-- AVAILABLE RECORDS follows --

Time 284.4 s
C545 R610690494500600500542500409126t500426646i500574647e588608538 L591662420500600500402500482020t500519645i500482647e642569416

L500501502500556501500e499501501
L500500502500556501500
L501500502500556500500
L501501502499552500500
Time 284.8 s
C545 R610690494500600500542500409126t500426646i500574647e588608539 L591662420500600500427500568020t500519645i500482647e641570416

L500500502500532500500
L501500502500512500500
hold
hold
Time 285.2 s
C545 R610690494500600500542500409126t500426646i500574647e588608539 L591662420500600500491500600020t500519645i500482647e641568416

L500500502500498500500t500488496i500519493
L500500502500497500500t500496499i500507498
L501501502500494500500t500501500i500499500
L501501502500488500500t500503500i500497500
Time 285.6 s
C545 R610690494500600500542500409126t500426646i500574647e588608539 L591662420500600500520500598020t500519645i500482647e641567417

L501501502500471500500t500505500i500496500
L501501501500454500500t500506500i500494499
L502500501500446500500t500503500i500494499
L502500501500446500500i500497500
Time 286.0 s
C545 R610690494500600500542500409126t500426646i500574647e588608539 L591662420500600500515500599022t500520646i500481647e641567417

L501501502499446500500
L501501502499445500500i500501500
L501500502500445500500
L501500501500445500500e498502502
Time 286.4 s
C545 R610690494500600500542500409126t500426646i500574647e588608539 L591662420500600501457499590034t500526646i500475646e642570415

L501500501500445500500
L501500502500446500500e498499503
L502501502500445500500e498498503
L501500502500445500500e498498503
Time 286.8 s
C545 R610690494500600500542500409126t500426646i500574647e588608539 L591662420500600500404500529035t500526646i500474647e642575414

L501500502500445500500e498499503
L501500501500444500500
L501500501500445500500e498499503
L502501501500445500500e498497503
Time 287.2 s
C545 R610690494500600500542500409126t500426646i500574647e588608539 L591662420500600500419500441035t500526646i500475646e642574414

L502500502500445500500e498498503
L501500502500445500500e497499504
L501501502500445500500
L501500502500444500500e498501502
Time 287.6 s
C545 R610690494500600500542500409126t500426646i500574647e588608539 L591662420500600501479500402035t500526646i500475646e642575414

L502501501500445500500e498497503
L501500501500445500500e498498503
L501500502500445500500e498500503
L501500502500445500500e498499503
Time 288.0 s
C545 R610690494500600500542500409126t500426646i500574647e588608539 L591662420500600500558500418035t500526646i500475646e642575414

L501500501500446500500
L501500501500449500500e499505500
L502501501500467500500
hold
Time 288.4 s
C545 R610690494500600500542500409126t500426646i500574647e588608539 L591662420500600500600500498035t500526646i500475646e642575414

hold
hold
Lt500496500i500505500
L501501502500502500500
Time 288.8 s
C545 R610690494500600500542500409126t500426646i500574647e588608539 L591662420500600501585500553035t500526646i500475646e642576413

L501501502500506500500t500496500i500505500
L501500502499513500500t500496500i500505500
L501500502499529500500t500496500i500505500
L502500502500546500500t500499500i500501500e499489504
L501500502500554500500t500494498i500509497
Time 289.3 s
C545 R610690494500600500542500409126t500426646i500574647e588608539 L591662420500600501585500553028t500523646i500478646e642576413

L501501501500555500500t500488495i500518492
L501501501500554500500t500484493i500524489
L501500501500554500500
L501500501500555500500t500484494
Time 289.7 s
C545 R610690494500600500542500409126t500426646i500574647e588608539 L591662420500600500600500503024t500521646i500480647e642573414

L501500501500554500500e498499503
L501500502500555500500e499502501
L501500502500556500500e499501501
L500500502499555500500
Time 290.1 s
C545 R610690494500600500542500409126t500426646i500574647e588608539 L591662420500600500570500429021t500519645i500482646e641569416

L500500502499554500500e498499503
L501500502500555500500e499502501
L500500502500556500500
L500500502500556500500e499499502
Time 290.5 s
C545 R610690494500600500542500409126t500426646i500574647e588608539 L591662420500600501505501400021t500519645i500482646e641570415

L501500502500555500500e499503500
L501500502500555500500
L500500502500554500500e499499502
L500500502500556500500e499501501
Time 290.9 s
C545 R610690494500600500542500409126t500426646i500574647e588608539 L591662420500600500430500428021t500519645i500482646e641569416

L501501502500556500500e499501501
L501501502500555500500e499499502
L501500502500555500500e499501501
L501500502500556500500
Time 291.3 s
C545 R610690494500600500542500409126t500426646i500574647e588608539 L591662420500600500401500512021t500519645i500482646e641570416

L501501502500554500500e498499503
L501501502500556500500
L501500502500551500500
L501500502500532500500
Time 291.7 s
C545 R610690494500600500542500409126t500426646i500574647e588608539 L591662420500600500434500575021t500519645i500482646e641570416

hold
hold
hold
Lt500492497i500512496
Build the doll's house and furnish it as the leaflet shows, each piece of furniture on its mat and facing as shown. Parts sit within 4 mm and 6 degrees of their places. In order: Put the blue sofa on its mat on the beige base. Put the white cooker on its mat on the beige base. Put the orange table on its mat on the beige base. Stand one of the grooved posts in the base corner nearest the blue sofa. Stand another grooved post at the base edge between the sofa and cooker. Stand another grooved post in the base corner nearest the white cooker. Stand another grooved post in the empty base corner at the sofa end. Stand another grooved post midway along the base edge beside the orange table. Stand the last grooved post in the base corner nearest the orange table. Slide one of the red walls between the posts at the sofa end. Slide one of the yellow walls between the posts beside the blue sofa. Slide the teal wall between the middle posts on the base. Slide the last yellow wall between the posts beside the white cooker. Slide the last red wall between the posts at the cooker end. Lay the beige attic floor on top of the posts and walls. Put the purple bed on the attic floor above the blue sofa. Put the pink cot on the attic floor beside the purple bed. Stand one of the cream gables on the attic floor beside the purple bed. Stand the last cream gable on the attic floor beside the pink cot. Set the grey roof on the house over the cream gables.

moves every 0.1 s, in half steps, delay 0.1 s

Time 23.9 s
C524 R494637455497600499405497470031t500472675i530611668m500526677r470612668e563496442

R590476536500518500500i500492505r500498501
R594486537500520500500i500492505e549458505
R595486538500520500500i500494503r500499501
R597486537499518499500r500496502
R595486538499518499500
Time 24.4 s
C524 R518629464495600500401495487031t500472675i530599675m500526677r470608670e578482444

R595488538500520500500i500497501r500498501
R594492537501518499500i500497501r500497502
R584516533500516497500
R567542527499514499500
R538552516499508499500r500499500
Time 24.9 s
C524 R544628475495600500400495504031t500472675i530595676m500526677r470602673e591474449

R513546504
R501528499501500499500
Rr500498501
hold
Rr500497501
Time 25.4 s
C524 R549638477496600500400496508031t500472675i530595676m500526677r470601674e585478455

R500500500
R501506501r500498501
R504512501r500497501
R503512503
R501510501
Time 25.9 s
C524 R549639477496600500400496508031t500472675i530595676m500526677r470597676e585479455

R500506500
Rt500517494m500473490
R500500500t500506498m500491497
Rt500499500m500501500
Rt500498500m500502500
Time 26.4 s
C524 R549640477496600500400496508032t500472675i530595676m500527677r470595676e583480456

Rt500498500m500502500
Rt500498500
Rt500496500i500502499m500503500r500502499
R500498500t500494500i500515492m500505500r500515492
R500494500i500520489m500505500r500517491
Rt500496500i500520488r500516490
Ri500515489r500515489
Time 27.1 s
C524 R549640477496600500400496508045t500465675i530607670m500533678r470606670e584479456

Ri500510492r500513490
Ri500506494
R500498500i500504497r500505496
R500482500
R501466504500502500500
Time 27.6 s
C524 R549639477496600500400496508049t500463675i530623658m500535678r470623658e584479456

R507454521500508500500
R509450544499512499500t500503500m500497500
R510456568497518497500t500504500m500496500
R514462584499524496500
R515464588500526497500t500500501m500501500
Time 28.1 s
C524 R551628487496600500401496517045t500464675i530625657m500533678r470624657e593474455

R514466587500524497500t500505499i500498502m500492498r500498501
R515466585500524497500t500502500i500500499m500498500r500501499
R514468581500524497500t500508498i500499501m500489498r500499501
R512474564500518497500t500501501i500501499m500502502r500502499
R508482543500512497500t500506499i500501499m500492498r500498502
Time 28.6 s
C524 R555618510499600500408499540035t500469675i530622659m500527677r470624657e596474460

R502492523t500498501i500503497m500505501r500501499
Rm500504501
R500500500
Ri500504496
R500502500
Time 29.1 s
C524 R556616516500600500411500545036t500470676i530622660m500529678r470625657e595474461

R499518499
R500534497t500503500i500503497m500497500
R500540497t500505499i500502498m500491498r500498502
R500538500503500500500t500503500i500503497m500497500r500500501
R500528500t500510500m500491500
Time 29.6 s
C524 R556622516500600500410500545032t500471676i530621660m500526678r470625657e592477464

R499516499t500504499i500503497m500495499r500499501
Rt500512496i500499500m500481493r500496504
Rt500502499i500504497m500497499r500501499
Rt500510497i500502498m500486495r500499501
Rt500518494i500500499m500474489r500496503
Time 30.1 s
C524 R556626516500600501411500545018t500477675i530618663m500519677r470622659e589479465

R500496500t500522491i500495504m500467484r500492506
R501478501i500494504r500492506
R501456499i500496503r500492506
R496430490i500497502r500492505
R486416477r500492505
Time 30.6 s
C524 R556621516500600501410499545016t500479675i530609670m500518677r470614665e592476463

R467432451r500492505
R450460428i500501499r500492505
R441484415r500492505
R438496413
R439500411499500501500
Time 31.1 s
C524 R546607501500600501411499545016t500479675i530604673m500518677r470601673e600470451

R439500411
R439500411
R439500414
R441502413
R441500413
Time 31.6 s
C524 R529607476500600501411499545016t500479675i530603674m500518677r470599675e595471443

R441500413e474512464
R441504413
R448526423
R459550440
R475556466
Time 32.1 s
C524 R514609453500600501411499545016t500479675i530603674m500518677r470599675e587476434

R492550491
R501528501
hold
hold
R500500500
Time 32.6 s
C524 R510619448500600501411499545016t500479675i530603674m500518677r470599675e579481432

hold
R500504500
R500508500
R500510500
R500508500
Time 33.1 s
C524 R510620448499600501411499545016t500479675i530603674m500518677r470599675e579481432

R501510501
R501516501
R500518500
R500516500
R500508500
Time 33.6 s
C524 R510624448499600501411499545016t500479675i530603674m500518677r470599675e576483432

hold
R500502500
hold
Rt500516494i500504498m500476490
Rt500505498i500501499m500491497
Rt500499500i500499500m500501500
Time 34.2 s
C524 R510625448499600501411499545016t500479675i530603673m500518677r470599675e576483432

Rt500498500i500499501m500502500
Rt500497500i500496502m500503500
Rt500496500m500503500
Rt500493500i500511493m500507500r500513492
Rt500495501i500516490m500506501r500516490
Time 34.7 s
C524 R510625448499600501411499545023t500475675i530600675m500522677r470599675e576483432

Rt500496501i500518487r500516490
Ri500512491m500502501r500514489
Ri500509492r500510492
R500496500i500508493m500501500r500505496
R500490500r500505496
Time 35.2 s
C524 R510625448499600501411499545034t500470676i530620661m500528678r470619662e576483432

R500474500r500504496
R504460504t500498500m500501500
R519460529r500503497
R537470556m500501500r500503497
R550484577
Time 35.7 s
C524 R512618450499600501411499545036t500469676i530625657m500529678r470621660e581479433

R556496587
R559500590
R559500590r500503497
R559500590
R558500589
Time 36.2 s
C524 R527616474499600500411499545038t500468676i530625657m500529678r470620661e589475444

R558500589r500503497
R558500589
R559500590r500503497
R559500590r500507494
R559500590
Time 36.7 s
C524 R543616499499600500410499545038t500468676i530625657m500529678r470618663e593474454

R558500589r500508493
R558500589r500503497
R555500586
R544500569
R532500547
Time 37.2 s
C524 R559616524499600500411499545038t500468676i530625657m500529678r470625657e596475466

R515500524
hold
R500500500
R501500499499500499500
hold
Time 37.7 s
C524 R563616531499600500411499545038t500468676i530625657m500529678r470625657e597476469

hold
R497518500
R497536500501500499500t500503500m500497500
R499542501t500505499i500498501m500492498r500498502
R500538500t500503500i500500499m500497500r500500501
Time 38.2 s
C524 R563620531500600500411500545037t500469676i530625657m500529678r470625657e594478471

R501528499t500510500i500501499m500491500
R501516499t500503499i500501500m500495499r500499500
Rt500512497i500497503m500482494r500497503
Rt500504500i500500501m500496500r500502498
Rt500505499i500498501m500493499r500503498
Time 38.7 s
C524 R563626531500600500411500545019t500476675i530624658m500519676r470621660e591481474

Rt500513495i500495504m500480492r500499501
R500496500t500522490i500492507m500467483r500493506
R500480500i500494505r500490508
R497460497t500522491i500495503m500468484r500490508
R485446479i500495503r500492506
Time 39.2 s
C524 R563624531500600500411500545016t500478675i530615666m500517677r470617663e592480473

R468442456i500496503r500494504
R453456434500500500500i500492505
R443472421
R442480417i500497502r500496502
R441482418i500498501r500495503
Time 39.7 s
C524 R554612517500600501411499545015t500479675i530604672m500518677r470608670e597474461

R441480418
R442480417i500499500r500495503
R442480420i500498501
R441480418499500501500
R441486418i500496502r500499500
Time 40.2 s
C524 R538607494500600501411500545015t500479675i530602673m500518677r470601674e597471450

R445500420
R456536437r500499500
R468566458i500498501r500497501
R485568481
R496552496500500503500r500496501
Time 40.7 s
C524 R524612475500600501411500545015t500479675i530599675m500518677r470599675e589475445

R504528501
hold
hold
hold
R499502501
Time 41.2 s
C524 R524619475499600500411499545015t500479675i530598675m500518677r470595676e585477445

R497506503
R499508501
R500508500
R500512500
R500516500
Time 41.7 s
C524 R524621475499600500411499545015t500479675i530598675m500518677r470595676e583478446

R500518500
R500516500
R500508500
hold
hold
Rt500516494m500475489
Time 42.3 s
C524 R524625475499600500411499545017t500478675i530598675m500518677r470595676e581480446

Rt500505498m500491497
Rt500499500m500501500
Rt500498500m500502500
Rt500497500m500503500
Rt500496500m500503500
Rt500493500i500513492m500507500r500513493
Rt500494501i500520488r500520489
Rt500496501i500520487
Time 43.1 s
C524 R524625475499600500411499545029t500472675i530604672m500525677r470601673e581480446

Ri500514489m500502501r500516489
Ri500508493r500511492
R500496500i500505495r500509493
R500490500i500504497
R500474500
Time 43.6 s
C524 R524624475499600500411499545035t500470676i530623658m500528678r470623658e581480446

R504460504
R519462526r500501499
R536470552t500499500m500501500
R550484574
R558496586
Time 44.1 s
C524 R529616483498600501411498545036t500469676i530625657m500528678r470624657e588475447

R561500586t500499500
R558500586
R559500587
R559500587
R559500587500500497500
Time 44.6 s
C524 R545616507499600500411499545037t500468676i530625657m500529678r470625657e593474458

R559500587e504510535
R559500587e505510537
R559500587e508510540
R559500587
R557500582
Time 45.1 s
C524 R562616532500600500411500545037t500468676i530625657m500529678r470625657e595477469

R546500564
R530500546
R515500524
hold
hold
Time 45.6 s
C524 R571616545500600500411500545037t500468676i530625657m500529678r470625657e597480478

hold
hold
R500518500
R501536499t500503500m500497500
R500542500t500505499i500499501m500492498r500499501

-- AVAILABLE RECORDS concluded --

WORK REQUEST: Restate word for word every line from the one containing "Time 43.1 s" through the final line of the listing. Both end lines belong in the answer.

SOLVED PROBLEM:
Time 43.1 s
C524 R524625475499600500411499545029t500472675i530604672m500525677r470601673e581480446

Ri500514489m500502501r500516489
Ri500508493r500511492
R500496500i500505495r500509493
R500490500i500504497
R500474500
Time 43.6 s
C524 R524624475499600500411499545035t500470676i530623658m500528678r470623658e581480446

R504460504
R519462526r500501499
R536470552t500499500m500501500
R550484574
R558496586
Time 44.1 s
C524 R529616483498600501411498545036t500469676i530625657m500528678r470624657e588475447

R561500586t500499500
R558500586
R559500587
R559500587
R559500587500500497500
Time 44.6 s
C524 R545616507499600500411499545037t500468676i530625657m500529678r470625657e593474458

R559500587e504510535
R559500587e505510537
R559500587e508510540
R559500587
R557500582
Time 45.1 s
C524 R562616532500600500411500545037t500468676i530625657m500529678r470625657e595477469

R546500564
R530500546
R515500524
hold
hold
Time 45.6 s
C524 R571616545500600500411500545037t500468676i530625657m500529678r470625657e597480478

hold
hold
R500518500
R501536499t500503500m500497500
R500542500t500505499i500499501m500492498r500499501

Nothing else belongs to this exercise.